Long-term, these trends are likely to accelerate. Bill Gates envisions that in the future, users will no longer need to visit search engines or even e-commerce sites directly, because their AI will do it for them. "You'll never go to a search site again... You'll never go to Amazon again. Everything will be mediated through your agent.” 

This trend of less web browsing and more AI answers has some major implications on content strategy:

1) TOFU content is less effective: Producing generic long-form TOF content doesn’t make sense any longer; people will get this information from AI chatbots and content summaries instead of web browsing. 
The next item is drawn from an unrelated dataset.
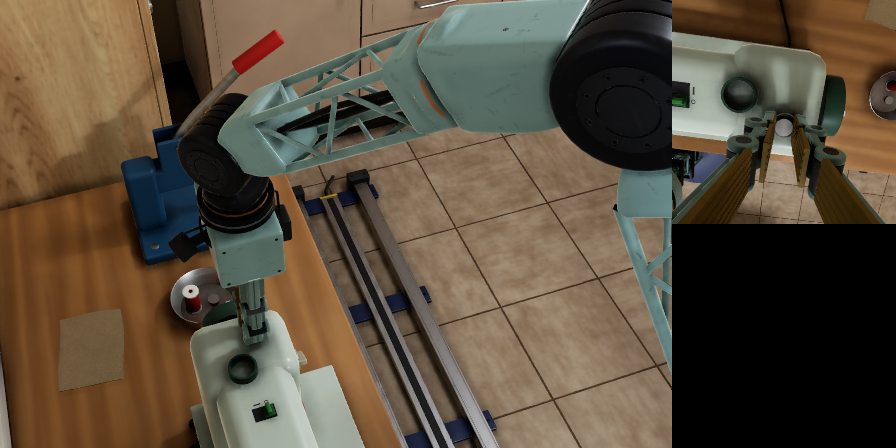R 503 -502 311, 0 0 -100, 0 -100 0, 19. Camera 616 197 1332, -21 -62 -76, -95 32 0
2) MOFU and BOFU content require greater consistency: It’s crucial that your MOF and BOF content is consistent across channels and communicates your brand’s Unique Value Proposition (UVP) in a way that distinguishes you from the competition. As this fantastic article by data scientist and marketer Chris Penn states:

“In the old days, having irrelevant content wasn't necessarily bad in traditional SEO. In the modern, AI-first era, when someone invokes your name or your brand in AI, the associations that come back are going to be a composite of all the knowledge it has about you, and if there's a lot of irrelevant fluff, you will not have as strong a set of associations with the things you do want to be found for.”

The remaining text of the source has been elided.